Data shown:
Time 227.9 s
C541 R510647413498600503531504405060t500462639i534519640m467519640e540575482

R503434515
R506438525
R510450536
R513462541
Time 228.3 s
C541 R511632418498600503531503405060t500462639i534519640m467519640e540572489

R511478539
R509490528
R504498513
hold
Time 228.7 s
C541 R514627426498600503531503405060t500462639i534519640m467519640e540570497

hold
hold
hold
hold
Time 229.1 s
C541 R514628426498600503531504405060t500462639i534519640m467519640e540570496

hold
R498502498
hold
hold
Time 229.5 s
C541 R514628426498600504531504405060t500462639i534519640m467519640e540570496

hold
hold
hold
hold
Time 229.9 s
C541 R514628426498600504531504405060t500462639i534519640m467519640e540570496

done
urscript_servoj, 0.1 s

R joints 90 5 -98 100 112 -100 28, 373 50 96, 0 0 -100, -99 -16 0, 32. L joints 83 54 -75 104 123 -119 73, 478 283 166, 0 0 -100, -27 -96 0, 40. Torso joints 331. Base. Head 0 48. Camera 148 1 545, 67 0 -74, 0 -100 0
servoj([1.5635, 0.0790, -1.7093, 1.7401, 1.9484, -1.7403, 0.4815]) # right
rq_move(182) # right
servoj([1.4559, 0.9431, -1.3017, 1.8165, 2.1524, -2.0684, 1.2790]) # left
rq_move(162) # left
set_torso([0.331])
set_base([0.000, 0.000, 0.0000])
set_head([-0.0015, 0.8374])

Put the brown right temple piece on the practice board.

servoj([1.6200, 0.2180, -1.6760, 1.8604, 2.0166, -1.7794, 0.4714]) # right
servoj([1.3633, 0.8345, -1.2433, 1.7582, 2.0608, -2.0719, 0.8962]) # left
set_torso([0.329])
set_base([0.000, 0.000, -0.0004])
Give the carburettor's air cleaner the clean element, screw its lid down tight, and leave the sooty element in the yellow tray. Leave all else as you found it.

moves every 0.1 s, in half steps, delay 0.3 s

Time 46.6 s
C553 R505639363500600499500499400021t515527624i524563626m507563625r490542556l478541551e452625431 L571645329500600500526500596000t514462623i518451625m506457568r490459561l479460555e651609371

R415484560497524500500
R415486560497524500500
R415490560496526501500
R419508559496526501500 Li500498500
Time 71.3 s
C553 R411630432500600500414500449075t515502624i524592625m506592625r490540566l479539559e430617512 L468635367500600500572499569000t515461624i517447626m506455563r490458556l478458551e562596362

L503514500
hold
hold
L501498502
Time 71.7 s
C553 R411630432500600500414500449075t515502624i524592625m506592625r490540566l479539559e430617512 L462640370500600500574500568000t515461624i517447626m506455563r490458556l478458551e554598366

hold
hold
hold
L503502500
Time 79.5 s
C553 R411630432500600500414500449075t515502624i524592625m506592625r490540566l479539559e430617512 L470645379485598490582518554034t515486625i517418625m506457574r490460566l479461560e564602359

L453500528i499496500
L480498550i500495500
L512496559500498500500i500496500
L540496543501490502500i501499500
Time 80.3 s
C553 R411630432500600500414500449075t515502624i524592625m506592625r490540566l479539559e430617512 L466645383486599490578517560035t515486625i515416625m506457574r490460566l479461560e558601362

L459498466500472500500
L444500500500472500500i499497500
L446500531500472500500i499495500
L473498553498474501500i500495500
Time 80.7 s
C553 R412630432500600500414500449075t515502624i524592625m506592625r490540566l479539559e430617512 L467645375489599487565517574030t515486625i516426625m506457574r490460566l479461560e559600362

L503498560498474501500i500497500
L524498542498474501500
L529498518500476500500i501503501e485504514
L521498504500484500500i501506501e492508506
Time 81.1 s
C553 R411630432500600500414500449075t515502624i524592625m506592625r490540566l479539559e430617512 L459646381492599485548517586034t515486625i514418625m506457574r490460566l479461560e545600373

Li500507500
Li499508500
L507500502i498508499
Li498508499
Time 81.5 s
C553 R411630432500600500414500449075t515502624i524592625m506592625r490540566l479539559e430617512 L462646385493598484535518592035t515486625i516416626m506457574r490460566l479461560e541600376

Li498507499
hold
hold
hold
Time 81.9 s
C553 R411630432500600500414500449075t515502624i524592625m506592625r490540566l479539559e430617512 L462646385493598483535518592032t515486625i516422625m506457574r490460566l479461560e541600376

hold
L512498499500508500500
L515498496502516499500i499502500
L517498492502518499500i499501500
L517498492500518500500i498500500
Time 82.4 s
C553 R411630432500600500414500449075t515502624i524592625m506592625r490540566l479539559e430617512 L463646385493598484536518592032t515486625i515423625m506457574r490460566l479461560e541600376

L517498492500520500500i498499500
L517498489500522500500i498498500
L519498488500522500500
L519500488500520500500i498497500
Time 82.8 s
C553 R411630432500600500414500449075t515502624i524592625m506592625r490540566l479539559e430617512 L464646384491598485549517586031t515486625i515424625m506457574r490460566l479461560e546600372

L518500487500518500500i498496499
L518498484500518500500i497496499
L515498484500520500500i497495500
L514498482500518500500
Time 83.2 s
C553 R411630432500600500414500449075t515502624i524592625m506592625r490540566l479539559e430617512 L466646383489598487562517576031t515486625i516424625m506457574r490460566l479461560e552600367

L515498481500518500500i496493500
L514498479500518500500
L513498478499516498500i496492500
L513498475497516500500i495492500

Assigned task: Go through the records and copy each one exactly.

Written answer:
Time 227.9 s
C541 R510647413498600503531504405060t500462639i534519640m467519640e540575482

R503434515
R506438525
R510450536
R513462541
Time 228.3 s
C541 R511632418498600503531503405060t500462639i534519640m467519640e540572489

R511478539
R509490528
R504498513
hold
Time 228.7 s
C541 R514627426498600503531503405060t500462639i534519640m467519640e540570497

hold
hold
hold
hold
Time 229.1 s
C541 R514628426498600503531504405060t500462639i534519640m467519640e540570496

hold
R498502498
hold
hold
Time 229.5 s
C541 R514628426498600504531504405060t500462639i534519640m467519640e540570496

hold
hold
hold
hold
Time 229.9 s
C541 R514628426498600504531504405060t500462639i534519640m467519640e540570496

done
urscript_servoj, 0.1 s

R joints 90 5 -98 100 112 -100 28, 373 50 96, 0 0 -100, -99 -16 0, 32. L joints 83 54 -75 104 123 -119 73, 478 283 166, 0 0 -100, -27 -96 0, 40. Torso joints 331. Base. Head 0 48. Camera 148 1 545, 67 0 -74, 0 -100 0
servoj([1.5635, 0.0790, -1.7093, 1.7401, 1.9484, -1.7403, 0.4815]) # right
rq_move(182) # right
servoj([1.4559, 0.9431, -1.3017, 1.8165, 2.1524, -2.0684, 1.2790]) # left
rq_move(162) # left
set_torso([0.331])
set_base([0.000, 0.000, 0.0000])
set_head([-0.0015, 0.8374])

Put the brown right temple piece on the practice board.

servoj([1.6200, 0.2180, -1.6760, 1.8604, 2.0166, -1.7794, 0.4714]) # right
servoj([1.3633, 0.8345, -1.2433, 1.7582, 2.0608, -2.0719, 0.8962]) # left
set_torso([0.329])
set_base([0.000, 0.000, -0.0004])
Give the carburettor's air cleaner the clean element, screw its lid down tight, and leave the sooty element in the yellow tray. Leave all else as you found it.

moves every 0.1 s, in half steps, delay 0.3 s

Time 46.6 s
C553 R505639363500600499500499400021t515527624i524563626m507563625r490542556l478541551e452625431 L571645329500600500526500596000t514462623i518451625m506457568r490459561l479460555e651609371

R415484560497524500500
R415486560497524500500
R415490560496526501500
R419508559496526501500 Li500498500
Time 71.3 s
C553 R411630432500600500414500449075t515502624i524592625m506592625r490540566l479539559e430617512 L468635367500600500572499569000t515461624i517447626m506455563r490458556l478458551e562596362

L503514500
hold
hold
L501498502
Time 71.7 s
C553 R411630432500600500414500449075t515502624i524592625m506592625r490540566l479539559e430617512 L462640370500600500574500568000t515461624i517447626m506455563r490458556l478458551e554598366

hold
hold
hold
L503502500
Time 79.5 s
C553 R411630432500600500414500449075t515502624i524592625m506592625r490540566l479539559e430617512 L470645379485598490582518554034t515486625i517418625m506457574r490460566l479461560e564602359

L453500528i499496500
L480498550i500495500
L512496559500498500500i500496500
L540496543501490502500i501499500
Time 80.3 s
C553 R411630432500600500414500449075t515502624i524592625m506592625r490540566l479539559e430617512 L466645383486599490578517560035t515486625i515416625m506457574r490460566l479461560e558601362

L459498466500472500500
L444500500500472500500i499497500
L446500531500472500500i499495500
L473498553498474501500i500495500
Time 80.7 s
C553 R412630432500600500414500449075t515502624i524592625m506592625r490540566l479539559e430617512 L467645375489599487565517574030t515486625i516426625m506457574r490460566l479461560e559600362

L503498560498474501500i500497500
L524498542498474501500
L529498518500476500500i501503501e485504514
L521498504500484500500i501506501e492508506
Time 81.1 s
C553 R411630432500600500414500449075t515502624i524592625m506592625r490540566l479539559e430617512 L459646381492599485548517586034t515486625i514418625m506457574r490460566l479461560e545600373

Li500507500
Li499508500
L507500502i498508499
Li498508499
Time 81.5 s
C553 R411630432500600500414500449075t515502624i524592625m506592625r490540566l479539559e430617512 L462646385493598484535518592035t515486625i516416626m506457574r490460566l479461560e541600376

Li498507499
hold
hold
hold
Time 81.9 s
C553 R411630432500600500414500449075t515502624i524592625m506592625r490540566l479539559e430617512 L462646385493598483535518592032t515486625i516422625m506457574r490460566l479461560e541600376

hold
L512498499500508500500
L515498496502516499500i499502500
L517498492502518499500i499501500
L517498492500518500500i498500500
Time 82.4 s
C553 R411630432500600500414500449075t515502624i524592625m506592625r490540566l479539559e430617512 L463646385493598484536518592032t515486625i515423625m506457574r490460566l479461560e541600376

L517498492500520500500i498499500
L517498489500522500500i498498500
L519498488500522500500
L519500488500520500500i498497500
Time 82.8 s
C553 R411630432500600500414500449075t515502624i524592625m506592625r490540566l479539559e430617512 L464646384491598485549517586031t515486625i515424625m506457574r490460566l479461560e546600372

L518500487500518500500i498496499
L518498484500518500500i497496499
L515498484500520500500i497495500
L514498482500518500500
Time 83.2 s
C553 R411630432500600500414500449075t515502624i524592625m506592625r490540566l479539559e430617512 L466646383489598487562517576031t515486625i516424625m506457574r490460566l479461560e552600367

L515498481500518500500i496493500
L514498479500518500500
L513498478499516498500i496492500
L513498475497516500500i495492500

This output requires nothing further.